What's a good ratio of correction tokens vs. generation tokens?

I don't have an official benchmark, but from my experience: if more than 40% of your tokens are going to error correction (not functional refinement), there's something improvable in how you're contextualizing tasks. Functional refinement is healthy — "make this more accessible", "add error handling" — that's normal iteration. Type corrections, misinterpreted interfaces, dependencies the agent didn't know about — those are the ones you can prevent.

Is it worth using Claude Code if complex tasks cost 40k+ tokens?

Depends on the value generated, not the absolute cost. A schema migration that would take me 3 hours and that the agent resolves in 45 minutes with 40k tokens has an obvious ROI. What doesn't have ROI is using the agent for tasks where the overhead of contextualizing it exceeds the time you save. For 5-minute things, sometimes it's faster to just write it yourself.

How does this integrate with Claude Code's Max plan?

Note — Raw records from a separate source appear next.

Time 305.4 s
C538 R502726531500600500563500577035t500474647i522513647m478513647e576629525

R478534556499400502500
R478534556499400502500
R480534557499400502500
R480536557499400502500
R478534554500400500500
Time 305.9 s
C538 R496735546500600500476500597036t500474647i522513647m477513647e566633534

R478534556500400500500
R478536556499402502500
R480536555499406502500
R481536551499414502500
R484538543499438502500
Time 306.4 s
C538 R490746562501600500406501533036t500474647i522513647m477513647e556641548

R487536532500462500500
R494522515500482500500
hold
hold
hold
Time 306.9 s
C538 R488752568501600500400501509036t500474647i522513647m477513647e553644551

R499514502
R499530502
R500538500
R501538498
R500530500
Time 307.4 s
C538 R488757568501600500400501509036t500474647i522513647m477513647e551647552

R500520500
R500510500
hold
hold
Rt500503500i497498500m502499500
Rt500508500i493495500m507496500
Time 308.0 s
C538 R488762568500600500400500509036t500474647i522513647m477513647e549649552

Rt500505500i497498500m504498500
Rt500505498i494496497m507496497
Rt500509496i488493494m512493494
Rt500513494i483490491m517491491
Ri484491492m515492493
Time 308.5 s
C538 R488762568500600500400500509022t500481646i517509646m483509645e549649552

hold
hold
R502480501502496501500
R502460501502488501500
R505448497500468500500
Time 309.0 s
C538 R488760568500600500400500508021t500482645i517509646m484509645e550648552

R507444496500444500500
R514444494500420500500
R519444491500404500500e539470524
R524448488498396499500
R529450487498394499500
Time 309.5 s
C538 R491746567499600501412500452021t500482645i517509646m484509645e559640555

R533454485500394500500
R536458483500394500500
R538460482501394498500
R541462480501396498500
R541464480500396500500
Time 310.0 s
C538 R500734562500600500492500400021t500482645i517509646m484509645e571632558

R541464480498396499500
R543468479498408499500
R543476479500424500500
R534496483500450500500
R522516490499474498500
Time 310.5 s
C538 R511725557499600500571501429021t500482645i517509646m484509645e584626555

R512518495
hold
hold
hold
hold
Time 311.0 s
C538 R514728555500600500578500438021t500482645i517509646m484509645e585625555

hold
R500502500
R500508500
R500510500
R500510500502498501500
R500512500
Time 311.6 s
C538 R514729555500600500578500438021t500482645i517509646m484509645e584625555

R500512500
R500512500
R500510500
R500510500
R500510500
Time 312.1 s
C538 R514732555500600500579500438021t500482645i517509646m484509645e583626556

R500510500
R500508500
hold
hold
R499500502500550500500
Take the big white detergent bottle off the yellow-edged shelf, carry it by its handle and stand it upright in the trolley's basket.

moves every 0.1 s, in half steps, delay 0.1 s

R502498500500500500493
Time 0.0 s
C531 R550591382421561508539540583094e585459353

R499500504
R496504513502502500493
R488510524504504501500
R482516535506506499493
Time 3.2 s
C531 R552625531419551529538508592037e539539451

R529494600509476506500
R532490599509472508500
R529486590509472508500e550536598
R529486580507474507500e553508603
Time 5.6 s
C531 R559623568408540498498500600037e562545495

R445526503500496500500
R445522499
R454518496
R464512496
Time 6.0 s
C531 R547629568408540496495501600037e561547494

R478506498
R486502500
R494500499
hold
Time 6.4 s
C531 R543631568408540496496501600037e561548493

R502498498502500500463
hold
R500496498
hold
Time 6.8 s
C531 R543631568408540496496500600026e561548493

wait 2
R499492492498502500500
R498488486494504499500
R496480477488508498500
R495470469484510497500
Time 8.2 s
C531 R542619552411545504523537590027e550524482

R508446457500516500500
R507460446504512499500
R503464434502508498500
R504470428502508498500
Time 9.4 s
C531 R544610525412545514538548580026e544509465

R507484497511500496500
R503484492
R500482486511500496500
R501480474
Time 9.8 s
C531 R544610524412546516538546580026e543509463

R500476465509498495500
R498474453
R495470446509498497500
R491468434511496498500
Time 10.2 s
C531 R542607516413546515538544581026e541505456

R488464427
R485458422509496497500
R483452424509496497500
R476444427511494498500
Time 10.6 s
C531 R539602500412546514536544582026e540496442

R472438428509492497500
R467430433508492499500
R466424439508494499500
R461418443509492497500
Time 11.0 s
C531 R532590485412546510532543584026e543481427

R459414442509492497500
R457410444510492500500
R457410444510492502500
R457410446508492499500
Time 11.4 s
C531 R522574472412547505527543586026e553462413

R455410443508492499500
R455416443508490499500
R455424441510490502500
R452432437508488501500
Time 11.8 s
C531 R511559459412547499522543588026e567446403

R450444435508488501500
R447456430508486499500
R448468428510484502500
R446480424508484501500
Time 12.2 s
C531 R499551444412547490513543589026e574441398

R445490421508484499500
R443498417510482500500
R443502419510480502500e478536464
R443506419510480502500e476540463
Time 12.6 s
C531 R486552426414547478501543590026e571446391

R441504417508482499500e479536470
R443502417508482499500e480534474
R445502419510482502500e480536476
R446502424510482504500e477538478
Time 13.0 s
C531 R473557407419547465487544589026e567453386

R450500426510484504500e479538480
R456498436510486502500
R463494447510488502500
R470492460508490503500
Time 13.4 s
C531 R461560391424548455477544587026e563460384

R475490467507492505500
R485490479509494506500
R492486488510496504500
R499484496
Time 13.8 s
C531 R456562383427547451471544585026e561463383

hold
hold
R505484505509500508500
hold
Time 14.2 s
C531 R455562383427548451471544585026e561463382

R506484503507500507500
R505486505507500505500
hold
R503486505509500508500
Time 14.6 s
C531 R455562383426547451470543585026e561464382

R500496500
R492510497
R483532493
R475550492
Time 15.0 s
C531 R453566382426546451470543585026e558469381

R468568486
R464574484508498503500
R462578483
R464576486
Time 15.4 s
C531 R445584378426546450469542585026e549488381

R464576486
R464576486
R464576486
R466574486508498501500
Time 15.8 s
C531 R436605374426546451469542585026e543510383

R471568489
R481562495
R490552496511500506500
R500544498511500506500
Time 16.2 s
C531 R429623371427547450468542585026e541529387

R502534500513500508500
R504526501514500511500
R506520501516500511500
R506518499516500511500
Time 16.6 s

If you're on the plan with usage limits (not by tokens but by time or requests), the relevant metric changes. But the qualitative analysis still holds: if you're burning half your daily requests on avoidable correction loops, you're still leaving value on the table. The scarce resource changes, the principle doesn't.

The Real Insight: Tokens Are a Proxy for Clarity

It took me a couple of hours with CodeBurn to realize I wasn't looking at a cost problem. I was looking at a mirror of my own thought process.

When I give the agent incomplete context, correction tokens spike. When the task is poorly defined, I enter loops. When the codebase doesn't have an updated CLAUDE.md, the agent reads more than it needs to infer what I should have just told it.

None of that is new as a principle — it's the same thing that happens when you delegate work to a person without giving them enough information. The difference is that with a person, the cost is invisible and deferred. With Claude Code, CodeBurn puts it in numbers right in your face.

I didn't start using Claude Code thinking about costs. I started because it genuinely accelerates my workflow. But now that I can measure, tokens have become the metric that tells me when my initial specification was solid and when I was being lazy.

Same logic as the internet café: I wasn't tracking time to optimize my hourly rate. I tracked it because it was the most honest signal of whether I'd actually understood the problem before I started moving.

If you're using Claude Code regularly, install CodeBurn or run the simple script. Not to cut costs — to see what kind of developer you are when you delegate work to a machine.

The numbers don't lie, even when they sting.

Top comments (1)

John • May 16

This is the framing I keep coming back to too: tokens per task is really a workflow quality metric, not just a cost metric.

The correction-vs-generation split is especially useful. If a session burns most of its budget on type fixes or missing dependency context, the fix usually is not “shorter prompts,” it is better task boundaries and a sharper project briefing before the agent starts.